An airplane with an airspeed 600km/h needs to be on a course 35.0degree north of East. A steady wind of 100km/h is blowing from North. Determine the direction the plan should head.

Question

An airplane with an airspeed 600km/h needs to be on a course 35.0degree north of East. A steady wind of 100km/h is blowing from North. Determine the direction the plan should head.

[Give the answer with a figure and proper steps]

Answer 1

so you want

<600 sinθ,600cosθ> + <0,-100> = <v sin35°,v cos35°>

Answer 2

To determine the direction the plane should head, we need to find the resultant velocity vector of the plane.

Step 1: Start by drawing a diagram to represent the situation. Label the vectors involved.

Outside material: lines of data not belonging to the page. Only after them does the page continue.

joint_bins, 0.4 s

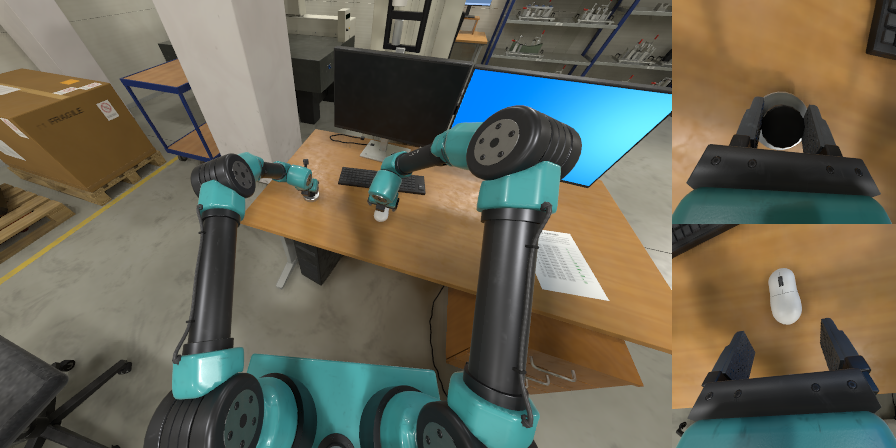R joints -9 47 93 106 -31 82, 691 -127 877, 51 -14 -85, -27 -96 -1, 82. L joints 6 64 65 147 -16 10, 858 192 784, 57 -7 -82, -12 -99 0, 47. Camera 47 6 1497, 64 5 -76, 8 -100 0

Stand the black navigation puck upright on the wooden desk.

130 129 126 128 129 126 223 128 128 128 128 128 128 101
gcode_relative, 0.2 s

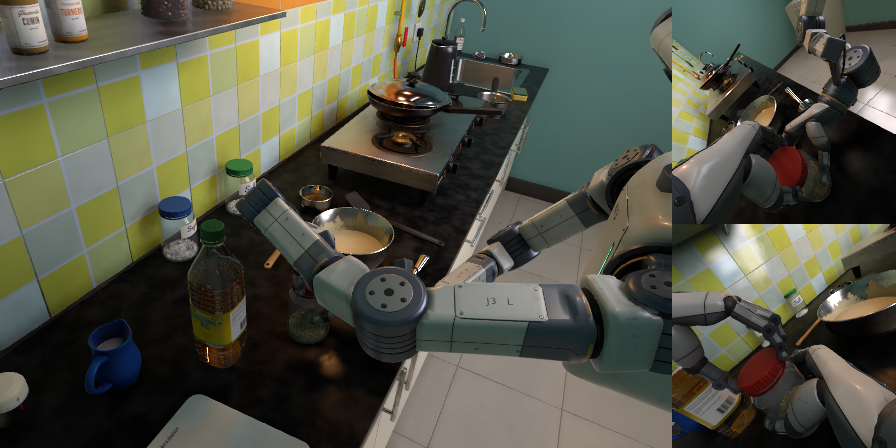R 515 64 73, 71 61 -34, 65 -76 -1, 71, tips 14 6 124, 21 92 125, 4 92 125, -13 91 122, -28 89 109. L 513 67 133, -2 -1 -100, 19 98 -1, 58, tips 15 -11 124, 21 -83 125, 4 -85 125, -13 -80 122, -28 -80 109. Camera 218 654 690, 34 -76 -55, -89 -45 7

Let's draw a diagram with a horizontal line representing the east direction, a vertical line representing the north direction, and an angle of 35.0 degrees north of east for the plane's desired course. Label the wind vector as "W" and the plane's airspeed vector as "A."

```
----W---->
|\
| \
| \
A | \
|
|
V
```

Step 2: Break down the vectors into their x and y components.

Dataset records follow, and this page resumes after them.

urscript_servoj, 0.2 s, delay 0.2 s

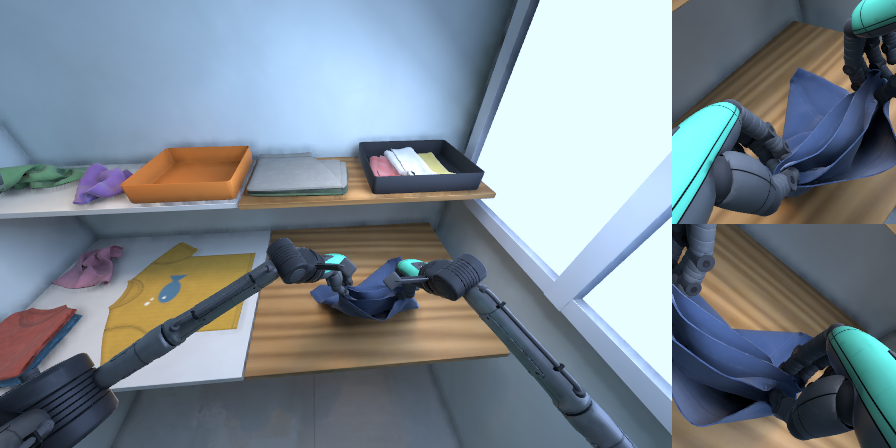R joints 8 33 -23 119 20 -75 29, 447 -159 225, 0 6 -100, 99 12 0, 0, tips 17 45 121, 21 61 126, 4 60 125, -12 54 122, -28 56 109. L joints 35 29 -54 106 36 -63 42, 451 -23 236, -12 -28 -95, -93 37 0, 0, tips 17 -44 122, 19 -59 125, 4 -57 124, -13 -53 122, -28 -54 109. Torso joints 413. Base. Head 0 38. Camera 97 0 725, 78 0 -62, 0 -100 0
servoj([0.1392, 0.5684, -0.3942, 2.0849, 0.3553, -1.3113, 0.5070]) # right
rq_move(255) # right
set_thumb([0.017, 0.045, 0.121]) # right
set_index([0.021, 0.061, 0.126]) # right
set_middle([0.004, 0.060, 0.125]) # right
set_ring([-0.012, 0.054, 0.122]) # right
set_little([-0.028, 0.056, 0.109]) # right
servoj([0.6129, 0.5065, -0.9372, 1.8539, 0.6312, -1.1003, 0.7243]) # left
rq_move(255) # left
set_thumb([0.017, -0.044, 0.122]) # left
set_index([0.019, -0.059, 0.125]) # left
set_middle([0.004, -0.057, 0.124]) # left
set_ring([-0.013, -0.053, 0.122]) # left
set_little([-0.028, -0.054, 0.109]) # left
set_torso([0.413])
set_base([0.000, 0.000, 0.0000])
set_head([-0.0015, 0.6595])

The wind vector is pointing straight down from the north, so its x-component is 0, and its y-component is -100 km/h.

The airspeed vector is at an angle of 35.0 degrees north of east. To find its x and y components, we use trigonometry.

The x-component (A_x) can be found by multiplying the magnitude of the airspeed (600 km/h) by the cosine of the angle (35.0 degrees):
A_x = 600 km/h * cos(35.0 degrees)

The y-component (A_y) can be found by multiplying the magnitude of the airspeed (600 km/h) by the sine of the angle (35.0 degrees):
A_y = 600 km/h * sin(35.0 degrees)

Step 3: Calculate the resultant vector by adding the x and y components.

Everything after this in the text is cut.